Rewriting Subqueries That Select Matching Values
Here's an example statement containing a subquery; it selects scores from the score table only for tests (that is, it ignores quiz scores):
SELECT * FROM score WHERE event_id IN (SELECT event_id FROM grade_event WHERE category = 'T');
The same statement can be written without a subquery by converting it to a simple join:
SELECT score.* FROM score, grade_event WHERE score.event_id = grade_event.event_id AND grade_event.category = 'T';
As another example, the following query selects scores for female students:
SELECT * from score WHERE student_id IN (SELECT student_id FROM student WHERE sex = 'F');
This can be converted to a join as follows:
SELECT score.* FROM score, student WHERE score.student_id = student.student_id AND student.sex = 'F';
There is a pattern here. The subquery statements follow this form:
SELECT * FROM table1 WHERE column1 IN (SELECT column2a FROM table2 WHERE column2b = value);
Such queries can be converted to a join using this form:
SELECT table1.* FROM table1, table2 WHERE table1.column1 = table2.column2a AND table2.column2b = value;
Note: In some cases, the subquery and the join might return different results. This occurs when table2 contains multiple instances of column2a. The subquery form produces only one instance of each column2a value, but the join would produce them all and its output would include duplicate rows. To suppress these duplicates, begin the join with SELECT DISTINCT rather than SELECT.
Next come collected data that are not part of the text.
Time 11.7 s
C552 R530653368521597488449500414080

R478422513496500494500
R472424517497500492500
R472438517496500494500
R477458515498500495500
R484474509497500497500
Rewriting Subqueries That Select Non-Matching (Missing) Values
Another common type of subquery statement searches for values in one table that are not present in another table. As we've seen before, the "which values are not present" type of problem is a clue that a LEFT JOIN may be helpful. Here's the statement with a subquery seen earlier that tests for students who are not listed in the absence table (it finds those students with perfect attendance):
SELECT * FROM student WHERE student_id NOT IN (SELECT student_id FROM absence);
This query can be rewritten using a LEFT JOIN as follows:
SELECT student.* FROM student LEFT JOIN absence ON student.student_id = absence.student_id WHERE absence.student_id IS NULL;
In general terms, the subquery statement form is as follows:
SELECT * FROM table1 WHERE column1 NOT IN (SELECT column2 FROM table2);
A query having that form can be rewritten like this:
SELECT table1.* FROM table1 LEFT JOIN table2 ON table1.column1 = table2.column2 WHERE table2.column2 IS NULL;
This assumes that table2.column2 is defined as NOT NULL.
The subquery has the advantage of being more intuitive than the LEFT JOIN. "Not in" is a concept that most people understand without difficulty, because it occurs outside the context of database programming. The same cannot be said for the concept of "left join," for which there is no such basis for natural understanding.